This can be done using REGEXP_SUBSTR easily.
Please use
REGEXP_SUBSTR('STRING_EXAMPLE','[^_]+',1,1)
where STRING_EXAMPLE is your string.
Try:
SELECT
REGEXP_SUBSTR('STRING_EXAMPLE','[^_]+',1,1)
from dual
It will solve your problem.

You need to get the position of the first underscore (using INSTR) and then get the part of the string from 1st charecter to (pos-1) using substr.
1 select 'ABC_blahblahblah' test_string,
2 instr('ABC_blahblahblah','_',1,1) position_underscore,
3 substr('ABC_blahblahblah',1,instr('ABC_blahblahblah','_',1,1)-1) result
4* from dual
SQL> /
TEST_STRING POSITION_UNDERSCORE RES
---------------- ------------------ ---
ABC_blahblahblah 4 ABC
Instr documentation
Susbtr Documentation

SELECT REGEXP_SUBSTR('STRING_EXAMPLE','[^_]+',1,1) from dual
is the right answer, as posted by user1717270
If you use INSTR, it will give you the position for a string that assumes it contains "_" in it. What if it doesn't? Well the answer will be 0. Therefore, when you want to print the string, it will print a NULL.
Example: If you want to remove the domain from a "host.domain". In some cases you will only have the short name, i.e. "host". Most likely you would like to print "host". Well, with INSTR it will give you a NULL because it did not find any ".", i.e. it will print from 0 to 0. With REGEXP_SUBSTR you will get the right answer in all cases:
SELECT REGEXP_SUBSTR('HOST.DOMAIN','[^.]+',1,1) from dual;
HOST
and
SELECT REGEXP_SUBSTR('HOST','[^.]+',1,1) from dual;
HOST

Another possibility would be the use of REGEXP_SUBSTR.

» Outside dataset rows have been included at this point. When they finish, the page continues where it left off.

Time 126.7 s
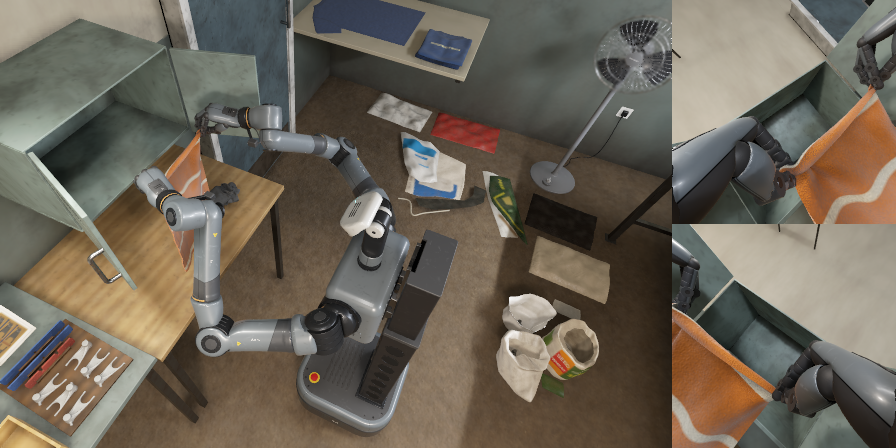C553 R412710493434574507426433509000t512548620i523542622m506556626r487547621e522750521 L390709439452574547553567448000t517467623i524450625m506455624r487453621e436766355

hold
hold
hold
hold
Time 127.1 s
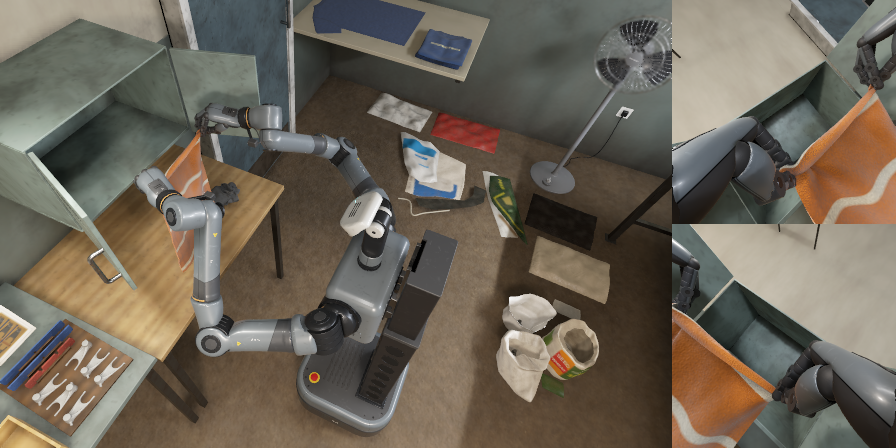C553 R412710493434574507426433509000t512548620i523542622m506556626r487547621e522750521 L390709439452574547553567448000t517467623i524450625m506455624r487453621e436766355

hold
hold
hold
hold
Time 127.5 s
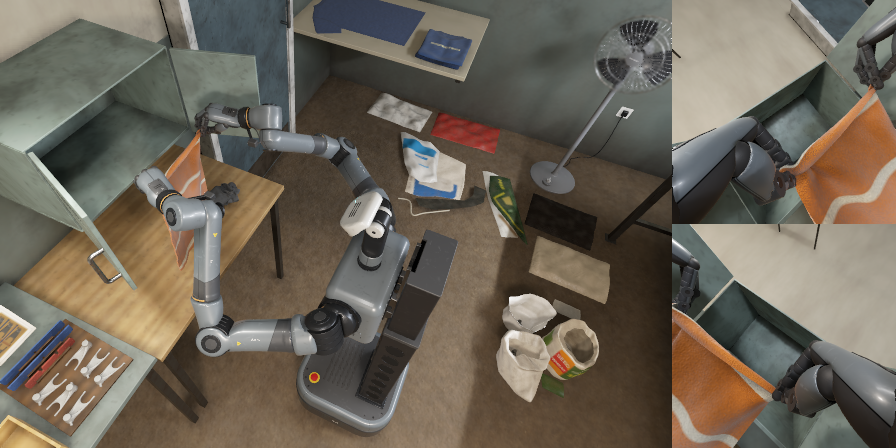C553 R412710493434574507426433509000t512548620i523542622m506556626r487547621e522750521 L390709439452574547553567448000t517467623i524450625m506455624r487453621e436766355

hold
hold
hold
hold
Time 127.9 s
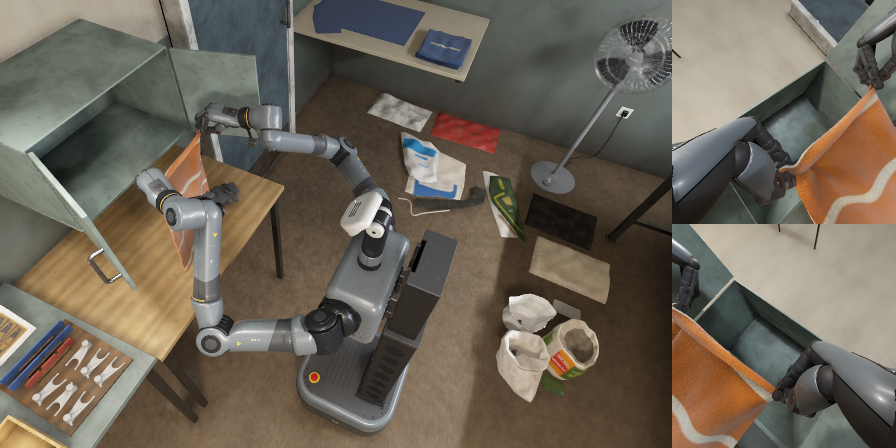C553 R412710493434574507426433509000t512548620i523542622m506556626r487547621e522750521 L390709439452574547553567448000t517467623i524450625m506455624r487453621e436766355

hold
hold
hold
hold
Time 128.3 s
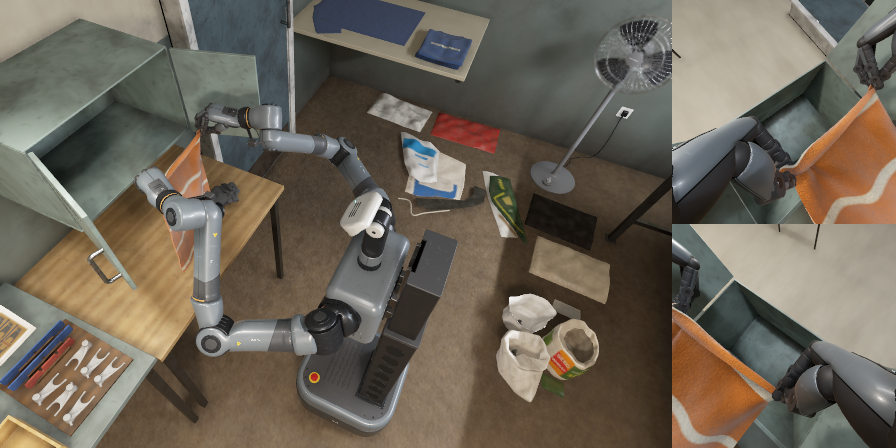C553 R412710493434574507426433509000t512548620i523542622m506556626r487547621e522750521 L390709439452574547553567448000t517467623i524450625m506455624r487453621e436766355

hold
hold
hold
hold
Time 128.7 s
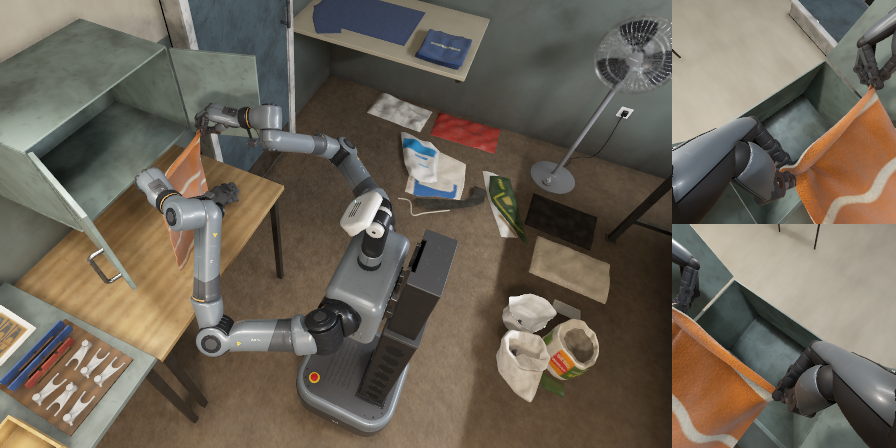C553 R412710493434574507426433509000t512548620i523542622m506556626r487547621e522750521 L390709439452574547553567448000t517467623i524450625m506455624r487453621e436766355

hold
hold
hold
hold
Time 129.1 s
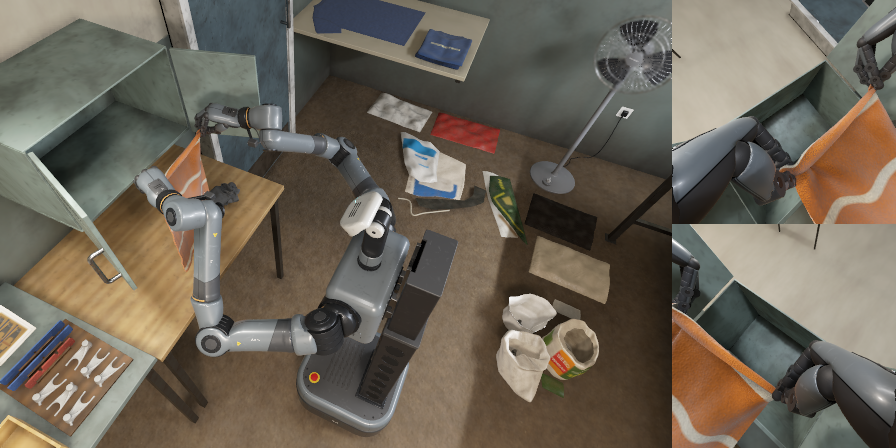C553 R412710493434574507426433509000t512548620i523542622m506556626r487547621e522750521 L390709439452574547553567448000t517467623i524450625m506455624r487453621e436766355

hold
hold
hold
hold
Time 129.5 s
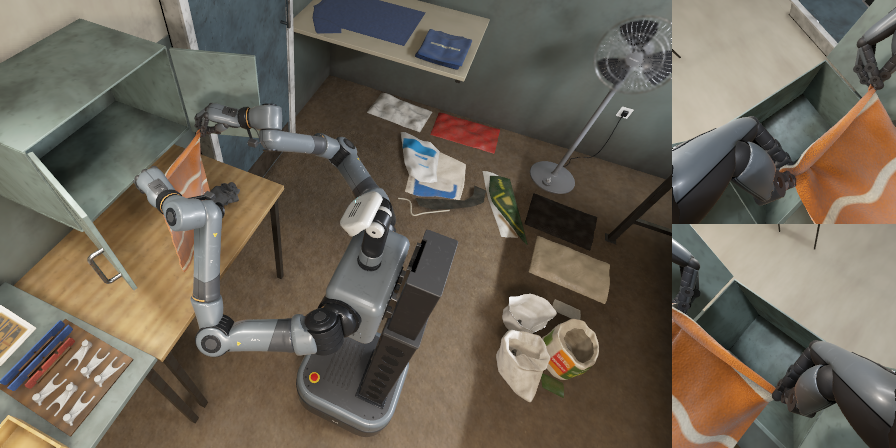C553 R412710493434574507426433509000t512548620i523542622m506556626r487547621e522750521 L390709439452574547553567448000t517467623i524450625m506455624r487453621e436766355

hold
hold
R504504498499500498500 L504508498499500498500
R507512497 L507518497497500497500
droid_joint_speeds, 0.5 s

In case if String position is not fixed then by below Select statement we can get the expected output.
Table Structure
ID VARCHAR2(100 BYTE)
CLIENT VARCHAR2(4000 BYTE)
Data-
ID CLIENT
1001 {"clientId":"con-bjp","clientName":"ABC","providerId":"SBS"}
1002
--
{"IdType":"AccountNo","Id":"XXXXXXXX3521","ToPricingId":"XXXXXXXX3521","clientId":"Test-Cust","clientName":"MFX"}
Requirement - Search ClientId string in CLIENT column and return the corresponding value. Like From "clientId":"con-bjp" --> con-bjp(Expected output)
select CLIENT,substr(substr(CLIENT,instr(CLIENT,'"clientId":"')+length('"clientId":"')),1,instr(substr(CLIENT,instr(CLIENT,'"clientId":"')+length('"clientId":"')),'"',1 )-1) cut_str from TEST_SC;
--
CLIENT cut_str
----------------------------------------------------------- ----------
{"clientId":"con-bjp","clientName":"ABC","providerId":"SBS"} con-bjp
{"IdType":"AccountNo","Id":"XXXXXXXX3521","ToPricingId":"XXXXXXXX3521","clientId":"Test-Cust","clientName":"MFX"} Test-Cust

Remember this if all your Strings in the column do not have an underscore
(...or else if null value will be the output):
SELECT COALESCE
(SUBSTR("STRING_COLUMN" , 0, INSTR("STRING_COLUMN", '_')-1),
"STRING_COLUMN")
AS OUTPUT FROM DUAL

To find any sub-string from large string:
string_value:=('This is String,Please search string 'Ple');
Then to find the string 'Ple' from String_value we can do as:
select substr(string_value,instr(string_value,'Ple'),length('Ple')) from dual;
You will find result: Ple